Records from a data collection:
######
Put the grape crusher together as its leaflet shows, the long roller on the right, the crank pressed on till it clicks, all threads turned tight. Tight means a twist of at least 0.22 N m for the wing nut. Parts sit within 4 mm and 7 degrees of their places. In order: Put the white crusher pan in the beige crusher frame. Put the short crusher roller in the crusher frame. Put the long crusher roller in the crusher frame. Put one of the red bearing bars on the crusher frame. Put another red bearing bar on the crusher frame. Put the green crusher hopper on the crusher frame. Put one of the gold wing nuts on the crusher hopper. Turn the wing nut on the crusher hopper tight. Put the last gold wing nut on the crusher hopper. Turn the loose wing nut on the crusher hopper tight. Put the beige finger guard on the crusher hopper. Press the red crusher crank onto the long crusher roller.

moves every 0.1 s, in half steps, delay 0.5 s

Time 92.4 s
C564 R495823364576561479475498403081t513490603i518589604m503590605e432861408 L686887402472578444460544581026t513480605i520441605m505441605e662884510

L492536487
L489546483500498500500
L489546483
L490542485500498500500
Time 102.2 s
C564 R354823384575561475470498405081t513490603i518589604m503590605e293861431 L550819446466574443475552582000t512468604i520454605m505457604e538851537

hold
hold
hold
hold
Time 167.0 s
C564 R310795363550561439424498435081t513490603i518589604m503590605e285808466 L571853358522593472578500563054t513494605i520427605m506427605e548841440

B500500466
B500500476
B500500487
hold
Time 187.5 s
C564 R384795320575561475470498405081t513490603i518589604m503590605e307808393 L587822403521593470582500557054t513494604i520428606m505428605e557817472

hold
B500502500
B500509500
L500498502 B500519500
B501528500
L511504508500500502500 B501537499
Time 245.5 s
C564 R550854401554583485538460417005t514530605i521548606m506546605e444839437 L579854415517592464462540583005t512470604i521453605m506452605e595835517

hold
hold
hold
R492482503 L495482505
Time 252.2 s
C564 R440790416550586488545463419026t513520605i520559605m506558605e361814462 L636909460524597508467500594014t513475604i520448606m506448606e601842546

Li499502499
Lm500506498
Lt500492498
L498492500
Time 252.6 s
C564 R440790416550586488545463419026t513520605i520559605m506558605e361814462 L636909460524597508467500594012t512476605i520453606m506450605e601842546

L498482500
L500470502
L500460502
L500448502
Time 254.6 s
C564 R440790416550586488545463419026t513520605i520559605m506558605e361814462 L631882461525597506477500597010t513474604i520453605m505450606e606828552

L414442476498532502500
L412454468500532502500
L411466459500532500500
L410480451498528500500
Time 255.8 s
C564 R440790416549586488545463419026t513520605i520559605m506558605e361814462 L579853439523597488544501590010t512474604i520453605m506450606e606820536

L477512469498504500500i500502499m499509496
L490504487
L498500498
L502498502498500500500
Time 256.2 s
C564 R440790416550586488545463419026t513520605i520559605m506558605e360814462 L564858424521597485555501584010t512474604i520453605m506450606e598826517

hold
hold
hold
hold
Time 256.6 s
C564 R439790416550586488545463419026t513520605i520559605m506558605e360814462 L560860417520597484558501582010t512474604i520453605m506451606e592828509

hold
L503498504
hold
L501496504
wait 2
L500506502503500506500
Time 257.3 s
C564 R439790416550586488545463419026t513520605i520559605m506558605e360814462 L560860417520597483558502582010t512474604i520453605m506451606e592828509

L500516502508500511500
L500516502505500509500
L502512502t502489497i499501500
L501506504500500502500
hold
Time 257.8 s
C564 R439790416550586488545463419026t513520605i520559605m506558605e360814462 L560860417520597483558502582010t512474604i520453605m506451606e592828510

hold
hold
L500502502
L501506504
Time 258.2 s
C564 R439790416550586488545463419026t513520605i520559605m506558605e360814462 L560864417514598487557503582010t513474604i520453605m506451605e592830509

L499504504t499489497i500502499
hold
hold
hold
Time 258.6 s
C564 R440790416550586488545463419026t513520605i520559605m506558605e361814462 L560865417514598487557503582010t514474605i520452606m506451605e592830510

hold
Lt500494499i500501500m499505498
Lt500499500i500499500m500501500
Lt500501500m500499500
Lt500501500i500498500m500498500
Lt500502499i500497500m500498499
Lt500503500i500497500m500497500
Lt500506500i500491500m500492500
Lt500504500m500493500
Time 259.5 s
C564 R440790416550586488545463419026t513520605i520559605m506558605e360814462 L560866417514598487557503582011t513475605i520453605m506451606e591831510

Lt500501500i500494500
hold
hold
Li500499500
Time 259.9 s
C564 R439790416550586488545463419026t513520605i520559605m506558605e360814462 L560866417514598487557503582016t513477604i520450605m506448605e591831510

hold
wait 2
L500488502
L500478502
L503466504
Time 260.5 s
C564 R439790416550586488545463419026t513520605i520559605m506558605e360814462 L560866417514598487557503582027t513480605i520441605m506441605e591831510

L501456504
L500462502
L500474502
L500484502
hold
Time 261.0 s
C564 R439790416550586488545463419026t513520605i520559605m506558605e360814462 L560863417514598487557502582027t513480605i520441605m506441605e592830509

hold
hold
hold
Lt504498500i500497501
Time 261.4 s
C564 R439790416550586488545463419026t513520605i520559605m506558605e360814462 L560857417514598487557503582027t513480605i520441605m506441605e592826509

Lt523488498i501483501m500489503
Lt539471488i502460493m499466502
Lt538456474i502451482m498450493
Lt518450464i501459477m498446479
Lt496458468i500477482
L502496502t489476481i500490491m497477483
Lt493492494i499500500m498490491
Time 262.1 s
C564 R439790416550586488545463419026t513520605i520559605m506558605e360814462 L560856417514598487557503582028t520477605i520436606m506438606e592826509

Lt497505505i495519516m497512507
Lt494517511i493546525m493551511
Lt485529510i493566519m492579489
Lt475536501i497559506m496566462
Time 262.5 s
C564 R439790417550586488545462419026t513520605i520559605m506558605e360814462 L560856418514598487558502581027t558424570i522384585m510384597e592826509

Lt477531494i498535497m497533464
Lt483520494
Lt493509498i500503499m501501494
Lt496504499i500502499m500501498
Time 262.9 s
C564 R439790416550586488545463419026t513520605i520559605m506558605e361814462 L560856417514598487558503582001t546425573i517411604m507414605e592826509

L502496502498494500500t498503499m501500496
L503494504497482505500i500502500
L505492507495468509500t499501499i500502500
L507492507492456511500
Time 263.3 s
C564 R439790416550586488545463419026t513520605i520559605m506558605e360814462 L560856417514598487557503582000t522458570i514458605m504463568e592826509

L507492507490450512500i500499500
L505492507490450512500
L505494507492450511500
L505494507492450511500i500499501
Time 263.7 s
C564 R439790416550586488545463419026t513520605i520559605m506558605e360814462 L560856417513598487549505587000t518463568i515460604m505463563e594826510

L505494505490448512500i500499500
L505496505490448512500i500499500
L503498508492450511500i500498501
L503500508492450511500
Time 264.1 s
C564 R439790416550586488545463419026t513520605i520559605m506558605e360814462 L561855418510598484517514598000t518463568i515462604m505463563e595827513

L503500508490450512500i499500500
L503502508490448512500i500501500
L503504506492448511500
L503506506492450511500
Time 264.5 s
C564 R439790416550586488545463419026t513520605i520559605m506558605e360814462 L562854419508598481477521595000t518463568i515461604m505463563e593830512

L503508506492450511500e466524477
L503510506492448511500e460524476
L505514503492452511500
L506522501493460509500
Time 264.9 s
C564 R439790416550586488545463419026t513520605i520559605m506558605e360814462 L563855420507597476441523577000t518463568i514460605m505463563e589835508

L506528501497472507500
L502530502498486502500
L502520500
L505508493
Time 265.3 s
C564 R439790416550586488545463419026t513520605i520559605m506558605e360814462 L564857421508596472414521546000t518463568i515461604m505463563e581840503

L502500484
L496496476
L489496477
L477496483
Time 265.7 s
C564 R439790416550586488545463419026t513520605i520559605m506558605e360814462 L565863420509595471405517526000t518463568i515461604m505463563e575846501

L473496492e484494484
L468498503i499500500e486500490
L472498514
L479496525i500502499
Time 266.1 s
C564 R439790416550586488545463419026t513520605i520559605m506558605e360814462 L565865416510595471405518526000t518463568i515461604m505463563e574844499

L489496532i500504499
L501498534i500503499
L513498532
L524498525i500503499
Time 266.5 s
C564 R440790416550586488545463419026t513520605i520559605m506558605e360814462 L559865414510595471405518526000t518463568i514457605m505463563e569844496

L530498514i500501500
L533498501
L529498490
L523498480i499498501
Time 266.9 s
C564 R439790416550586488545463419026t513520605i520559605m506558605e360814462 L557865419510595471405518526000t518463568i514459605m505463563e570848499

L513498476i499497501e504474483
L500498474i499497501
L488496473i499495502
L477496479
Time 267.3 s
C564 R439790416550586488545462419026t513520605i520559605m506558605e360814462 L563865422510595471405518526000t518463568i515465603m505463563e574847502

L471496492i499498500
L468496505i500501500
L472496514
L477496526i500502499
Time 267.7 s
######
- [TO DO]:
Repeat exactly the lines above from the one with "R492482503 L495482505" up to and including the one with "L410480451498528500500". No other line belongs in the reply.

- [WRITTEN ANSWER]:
R492482503 L495482505
Time 252.2 s
C564 R440790416550586488545463419026t513520605i520559605m506558605e361814462 L636909460524597508467500594014t513475604i520448606m506448606e601842546

Li499502499
Lm500506498
Lt500492498
L498492500
Time 252.6 s
C564 R440790416550586488545463419026t513520605i520559605m506558605e361814462 L636909460524597508467500594012t512476605i520453606m506450605e601842546

L498482500
L500470502
L500460502
L500448502
Time 254.6 s
C564 R440790416550586488545463419026t513520605i520559605m506558605e361814462 L631882461525597506477500597010t513474604i520453605m505450606e606828552

L414442476498532502500
L412454468500532502500
L411466459500532500500
L410480451498528500500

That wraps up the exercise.